Bildiğim kadarıyla Yeşil Kart’lı hastalar dışında sevk konusunda problem olmuyor. Hasta sağlık karnesi ile istediği radyoterapi merkezinde tedavi olabiliyor. Ancak, özel merkezlerde (Onkomer, Şifa ve İzmir Onkoloji gibi) ayrıcalıklı tedaviler için ek ücretler alınabiliyor.
Ege ve Dokuz Eylül Üniversiteleri, Yeşilyurt’taki Atatürk Araştırma ve Uygulama Hastanesi, Tepecik Göğüs Hastalıkları Hastanesi-Radyoterapi kliniklerinde yeşil kartlı hastalar da tedavi olabiliyorlar.

Radyoterapi gören hastalar için önerileriniz nelerdir?
Radyoterapi kemoterapi ile birlikte yapıldığında yan etkiler daha ağır olabiliyor.
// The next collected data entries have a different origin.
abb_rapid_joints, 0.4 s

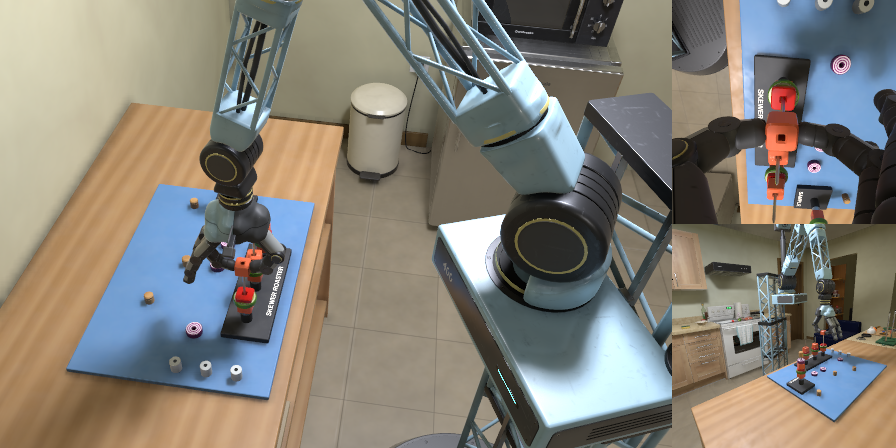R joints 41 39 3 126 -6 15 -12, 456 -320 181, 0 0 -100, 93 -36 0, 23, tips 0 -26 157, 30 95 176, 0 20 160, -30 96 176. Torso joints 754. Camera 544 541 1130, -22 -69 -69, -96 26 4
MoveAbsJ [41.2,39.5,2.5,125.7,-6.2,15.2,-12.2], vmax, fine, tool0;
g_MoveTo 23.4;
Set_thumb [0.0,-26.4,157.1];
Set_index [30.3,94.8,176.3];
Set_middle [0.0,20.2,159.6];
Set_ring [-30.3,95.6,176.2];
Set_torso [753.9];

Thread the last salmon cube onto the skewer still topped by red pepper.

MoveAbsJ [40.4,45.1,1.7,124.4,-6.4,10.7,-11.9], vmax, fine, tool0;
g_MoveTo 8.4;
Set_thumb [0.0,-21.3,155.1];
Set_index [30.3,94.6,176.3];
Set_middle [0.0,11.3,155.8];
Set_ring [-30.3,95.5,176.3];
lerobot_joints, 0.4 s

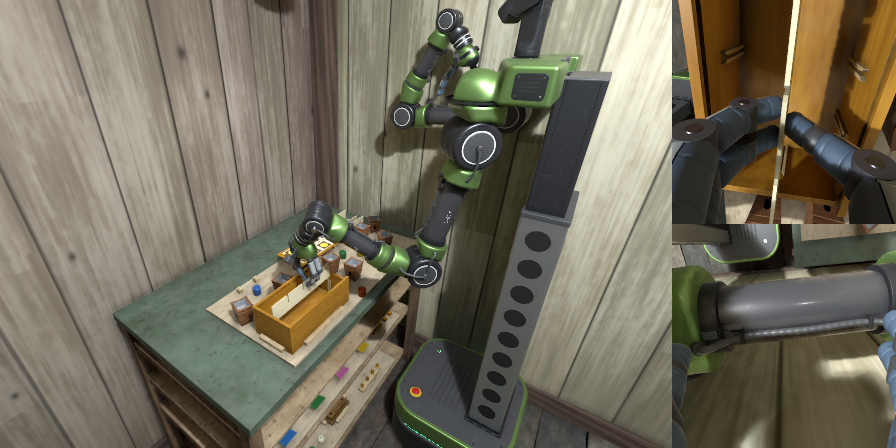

Bu yüzden tedavi sırasında hastaların işe gitmemelerini, istirahat etmelerini öneriyorum. Tedavi sırasında haftada en az 1 kere doktorunuzu mutlaka görmeniz gerekiyor. Ya da sağlık durumunuzda herhangi bir değişiklik olduysa mutlaka doktorunuza bilgi vermeniz gerekiyor. Çünkü size çok ızdırap veren bir durumun çok basit bir tedavisi olabilir.
Önerim hastanın kendisini yormayacak kadar fiziksel olarak aktif olmasıdır. Yemek konusunda her kanser bölgesinde farklı önerilerimiz oluyor. Bu konuda da doktorlarınızın önerilerini dikkate almanız gerekiyor. Kanser tedavi sırasında alternatif tıp ile ilgili tedavilerin kullanılmasını ben önermiyorum. Çünkü kullanılan bu ot ya da ilaçların karaciğeri ve böbreği etkilemesi söz konusu olabiliyor. Bu da hastanın gerçek kanser tedavi almasını etkileyebilir. Bunun dışında sigara ile ilişkili kanseri olan hastaların mutlaka sigarayı bırakmalarını öneriyorum. Aksi halde yapılan tedaviler etkili olmayacaktır.